First was Puerto Varas, a town of just under 40,000 in the lakes district. Despite being largely settled by German immigrants in the mid-19th century, my own German skills availed me naught (until Easter Island, but that’s another story). But PV was a town that reminded me of Hida, Japan: old world small town architecture, volcanic mountains, sprawling lake. It felt more like South Lake Tahoe than anything, because it was obviously the jumping-off point for all manner of young backpackers and hikers and international party types. I am not athletic or young enough for any of that sort of thing, but there were plenty of folks around who were and they gave every impression of having a fine old time of it. This was the starting point, and it was a great one. Riding through the rural hills to this ranch or that market, seeing the occasional tiny grocery at roadside with a Coca-Cola-sponsored sign out front,  it was possible to squint your eyes and imagine yourself in the backroads of rural north Alabama – and there was one place where we had a feast of pit-cooked shellfish that had so much carefully cultivated hydrangea and painted-tire planters that I would have sworn we were at my Mamaw’s house.

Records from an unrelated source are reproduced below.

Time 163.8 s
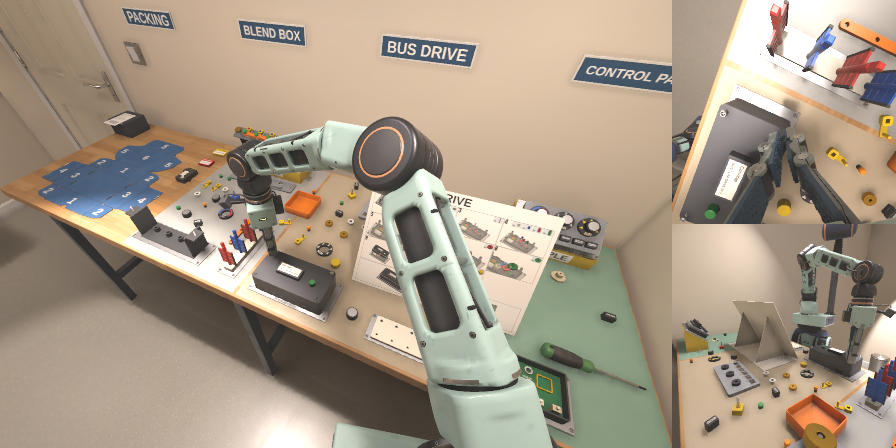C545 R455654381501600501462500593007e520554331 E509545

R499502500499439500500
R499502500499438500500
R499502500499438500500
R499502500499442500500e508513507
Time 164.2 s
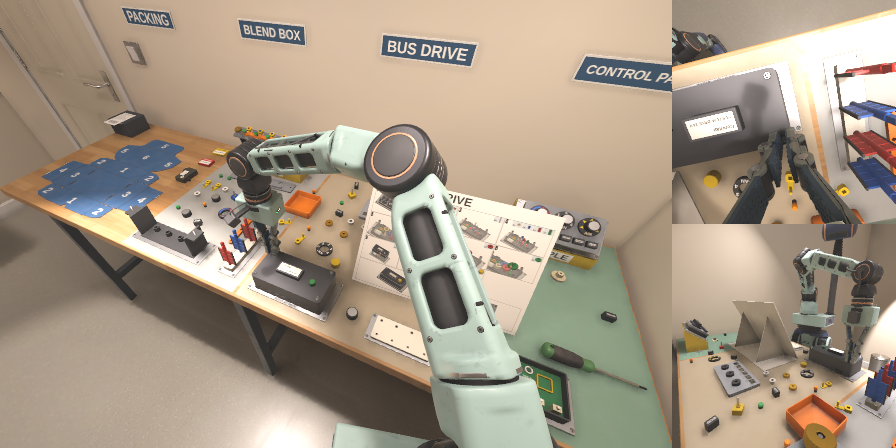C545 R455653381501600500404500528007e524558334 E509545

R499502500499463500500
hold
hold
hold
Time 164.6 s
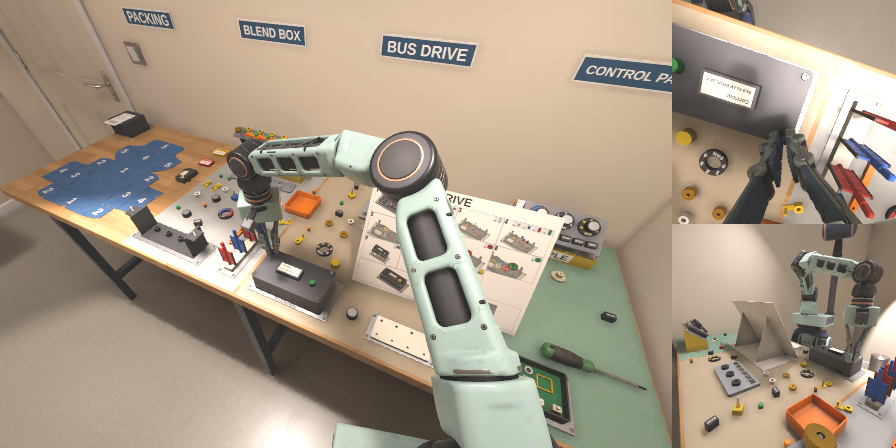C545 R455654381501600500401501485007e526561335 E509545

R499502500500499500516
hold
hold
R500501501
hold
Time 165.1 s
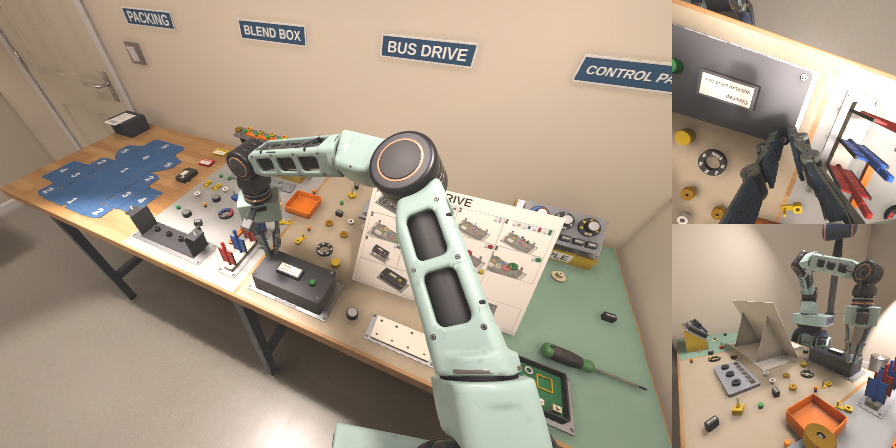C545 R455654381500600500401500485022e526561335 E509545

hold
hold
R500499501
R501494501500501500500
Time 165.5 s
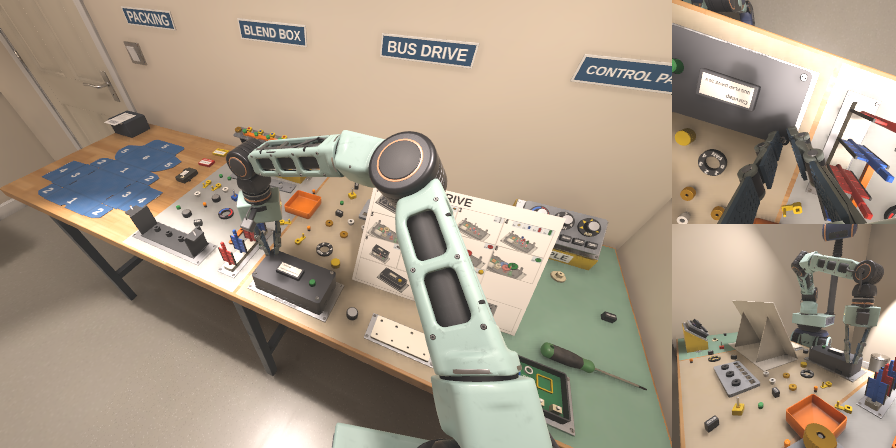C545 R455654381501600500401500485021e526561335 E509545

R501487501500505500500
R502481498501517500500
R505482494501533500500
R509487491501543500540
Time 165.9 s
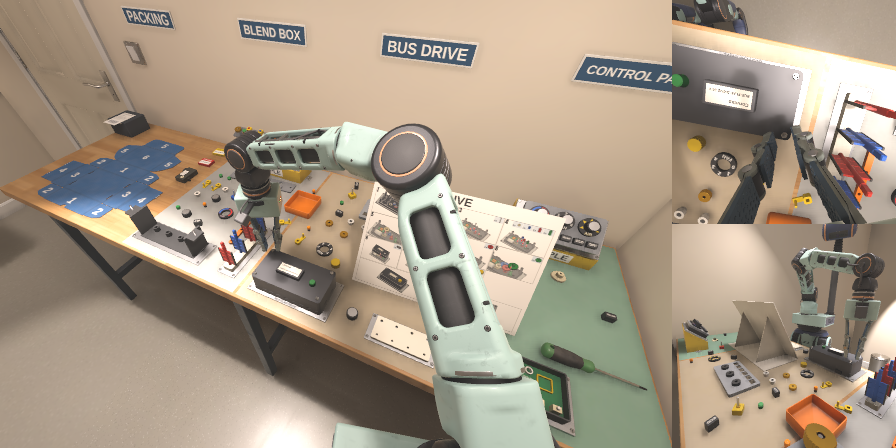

Punta Arenas, on the other hand, felt exactly like what it was: an Old World town of a hundred thousand that just happened to be plunked at the end of the world. It felt like a frontier, rather like I expect St. Louis felt when the Mississippi was the border of “real America”. It is the springboard for many Antarctic expeditions, so much so that it is under the ozone hole itself, and so far south that the landmass across the water on the horizon? That’s Tierra Del Fuego. You’re at 53 degrees south latitude and seven thousand miles from home, and I could feel every one of those seven thousand miles out on the square at sundown. You’d have to go back to Budapest in 1992 to find the last time I felt so far from home – and I’ve been to Ireland, Switzerland, Paris, London and Tokyo in between.

Two and a half hours northwest, though, is Puerto Natales, the capital of the province of Ultima Esperanza – Last Hope – and really the only town there. The population is barely 19,000, mostly supporting tourists headed for the Torres del Paine national park and its mountains and glaciers. It feels like a small town in the middle of nowhere, the sort of place where you expect to see Ewan MacGregor and Charley Boorman riding into town on motorcycles – or Clarkson, May and Hammond on whatever they could buy for a million pesos (about $1500). The sky was gray and overcast, the air was clear and cold, the wind wasn’t quite at Punta Arenas levels (no hurricane gusts here) and the first hotel in town had its latitude prominently displayed and looked like it had been bodged together from 2-TEU intermodal shipping containers. And yet, the hotel bars were thoroughly equipped and there was a gourmet food and wine shop that was very generous with their restroom and their craft beer selections alike, and a brick-oven pizza place with an Italian-language Swiss Consulate sign out front, and glowing-green Branca Menta served with ice and lime at only 25% ABV.

And it hit just the right note. This is away from it all. This is Patagonia, the wild wild south. This is rural and isolated and you’re two hours drive from the only city of 100,000 to be found for a thousand miles or more in any direction. And yet, you have cozy accommodations and plenty of places to get a beverage and perfectly good wifi and cell coverage (and, one assumes, satellite TV under the DirecTV brand, judging by the dishes on every house). And in Punta Arenas, I was reminded more than anything of the hotels on my first trip in 1992 in Eastern Europe: the feeling that you were far from home and on the edge of the known world, only with a refreshing glass of Fernet con Coca instead of making poor decisions around Campari or beers I’d never tried before.

It felt right. I said to my friends that being sat in a hotel lobby bar with a drink in one hand and my Signal-equipped iPhone SE in the other was my most natural state, and this trip did nothing to dissuade me of that notion. And we haven’t even reached the extremes yet, about which another post will soon follow.